TGI/Gombe : reconnu copropriétaire, l’Hôtel de Ville réclame la propriété de tout l’immeuble

0
92

justice6L’Hôtel de Ville de Kinshasa est en procès au Tribunal  de Grande Instance de Gombe contre Mohamed Ali Jafferali. Il réclame la propriété du local 9 de l’immeuble du marché ex-3z, situé aux croisements des avenues du Commerce et des Marais, à Gombe. L’audience publique de cette cause inscrite sous le RC 109.645 est passée le mercredi 16 avril 2014, le jugement est promis dans le délai légal.

Concernant les faits, les avocats de l’Hôtel de Ville de Kinshasa ont fait savoir que leur client a saisi le tribunal des céans en tierce opposition pour obtenir l’annulation du jugement que celui-ci avait rendu en sa défaveur au profit de Mohamed Ali Jafferali. Ledit jugement avait ordonné le déguerpissement de son locataire dans l’appartement  n°9 dans l’immeuble sus indiqué. Les mêmes avocats ont rappelé que Mohamed Ali Jafferali avait initié une action en justice contre le locataire de l’Hôtel de Ville de Kinshasa en sollicitant son déguerpissement, et avait obtenu gain de cause.  Ils ont ajouté que ce dernier n’a pas la qualité pour pouvoir  poser de tels actes parce que l’ensemble de l’immeuble appartient à leur client. Cet immeuble a appartenu en son temps à la société Cogimmo, qui, à son tour  l’avait cédé à l’Hôtel de Ville de Kinshasa pour couvrir les arriérés de ses redevances, ont relevé les avocats de l’Hôtel de Ville.

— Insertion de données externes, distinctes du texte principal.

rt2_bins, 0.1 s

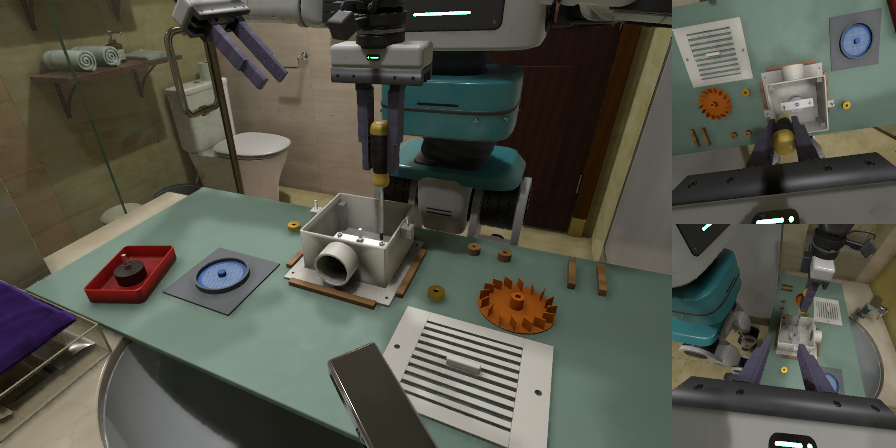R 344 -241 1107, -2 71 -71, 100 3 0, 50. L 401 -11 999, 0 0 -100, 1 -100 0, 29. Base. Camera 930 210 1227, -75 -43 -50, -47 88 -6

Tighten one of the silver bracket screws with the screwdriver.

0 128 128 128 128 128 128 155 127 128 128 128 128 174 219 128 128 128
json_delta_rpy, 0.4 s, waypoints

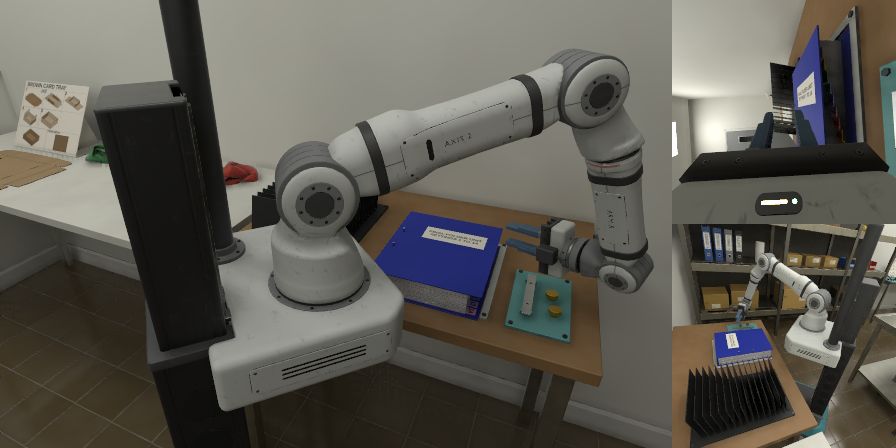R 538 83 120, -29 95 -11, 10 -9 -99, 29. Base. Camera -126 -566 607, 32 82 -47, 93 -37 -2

A son tour, Mohamed Ali Jafferali par le biais de ses conseils, a indiqué que la société Cogimmo n’avait cédé que certains locaux de son immeuble, autre que le local 9 qu’il réclame et non l’ensemble de l’ immeuble comme soutient la partie civile.  Il a d’ailleurs ajouté qu’ en 2008 d’autres occupants dudit immeuble devenu conflictuel avaient saisi le tribunal des céans afin qu’ils soient confirmés copropriétaires des locaux qu’ils occupaient, et le tribunal avait fait droit à leur requête. Tous étaient confirmés propriétaires sur base du jugement que ce dernier avait rendu. Ledit jugement n’avait jamais fait l’objet d’une contestation par voie d’appel. A ce jour, ce jugement est devenu inattaquable. Ces praticiens du droit ont martelé que c’est sur base de cette décision rendue en 2008 que leur client avait initié une action de déguerpissement contre le locataire de l’Hôtel, qui occupe son local  sans titre ni droit. Les avocats de Mohamed Ali ont demandé au tribunal de condamner l’Hôtel de Ville de Kinshasa à payer 1 million de dollars en Francs congolais pour procès téméraire et vexatoire.

            En réplique, les avocats de l’Hôtel de Ville de Kinshasa ont indiqué qu’il y a eu mauvaise direction dans le chef de Mohamed Ali Jafferali, dans la mesure où au lieu d’initier  l’action de déguerpissement contre leur client parce que tout l’immeuble lui appartient, il avait dirigé son action contre le locataire alors qu’il n’est pas concerné par ce conflit. Ils ont indiqué que l’Hôtel de Ville de Kinshasa a initié la présente action en tierce opposition pour n’avoir pas été cité dans le jugement qui a ordonné le déguerpissement de son locataire.

            Le ministère public, dans son avis rendu sur le banc, a demandé aux juges de dire irrecevable l’action sous examen pour défaut de qualité dans le chef de l’Hôtel de Ville. L’organe de la loi après avoir parcouru le jugement qui avait confirmé les autres occupants de l’immeuble querellé, a indiqué que l’Hôtel de Ville ne pouvait pas saisir la justice en tant que propriétaire de l’ensemble de l’immeuble mais plutôt comme copropriétaire,  parce que dans la convention qu’il avait signée avec la société Cogimmo, il était indiqué qu’il n’était propriétaire que de certains locaux et non de l’ensemble de l’immeuble.